The week after seeing its partner Roche cut and run, UCB has reported the failure of its anti-tau antibody bepranemab to improve cognition and function in people with early Alzheimer’s disease. But UCB looked past the primary endpoint miss and focused on other results that left it “deeply encouraged” by the trial.
Roche licensed bepranemab for $120 million upfront in 2020 but opted against taking over development when UCB finished a proof-of-concept study in Alzheimer’s. UCB presented data from the phase 2a trial at the 2024 Clinical Trials on Alzheimer’s Disease meeting in Madrid this week, providing a snapshot of what Roche left behind—and why the Belgian drugmaker believes bepranemab may have a future.
Investigators randomized 466 patients to receive one of two doses of bepranemab or placebo. After 80 weeks, patients on the study drug did no better on the CDR-SB measure of cognition and function than their counterparts on placebo, causing the trial to miss its primary endpoint.
Yet, Alistair Henry, Ph.D., chief scientific officer at UCB, said in a statement that the team “is deeply encouraged by the proof-of-concept data for bepranemab,” adding that the findings strengthen his “belief in the value of targeting the mid-region of tau as an important strategy in altering the trajectory of the disease.” The targeting of the mid-region of tau sets bepranemab apart from failed antibodies that hit the N-terminus.
Henry’s positive take on the data is underpinned by secondary endpoints and subgroup analyses. UCB linked bepranemab to a placebo-adjusted 33% to 58% slowdown in the accumulation of tau in key brain regions, suggesting the molecule is acting on its target. The biotech also reported a 21% to 25% slowing of cognitive decline, as measured on ADAS-Cog14, compared to placebo.
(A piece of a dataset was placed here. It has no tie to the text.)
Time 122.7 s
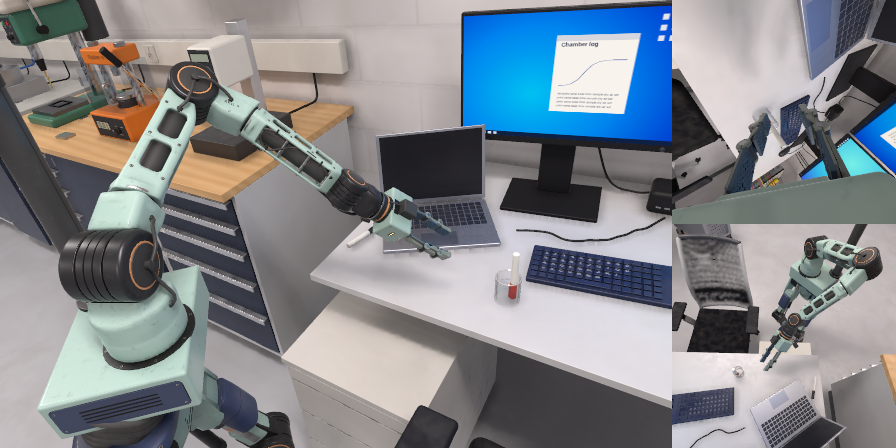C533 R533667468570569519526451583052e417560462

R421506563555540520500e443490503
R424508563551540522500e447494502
William Blair analysts raised doubts about the ADAS-Cog14 data in a note to investors. While accepting the results “appear to show a nominally statistically significant” outcome, the analysts noted the “data is variable and used a high type-1 error rate assumption.” Those factors led the analysts to “caution the interpretability, especially when other efficacy metrics appear to show no benefit in our view.”
The analysts were similarly cautious about UCB’s analyses of predefined subgroup patients who had low tau burden at baseline or lacked the APOE4 gene linked to increased Alzheimer’s risk. About half of the participants fell into one of the two subgroups.
In those patients, UCB linked the high dose of bepranemab to a 29% slowdown on CDR-SB and a 41% to 54% slowdown on ADAS-Cog14. The investigators presenting the data argued the results show enhanced responses in the subgroup, the analysts said. That argument was met with skepticism.
“We caution on this conclusion given that 17% of the enrolled cohort had low tau at baseline, and it is difficult to assess if this finding is truly from these patients responding better to bepranemab, when the overall effects on tau burden are variable, in our view, or if this is an artifact of low-tau patients just being earlier in disease progression,” the analysts said.
UCB is now evaluating the next steps for the program, which is part of a broader, industrywide attempt to target tau. The analysts see “minimal read-through” from the bepranemab data to Biogen and Ionis’ BIIB080, an antisense oligonucleotide that targets tau expression. A phase 2 trial of BIIB080 could report data in 2026.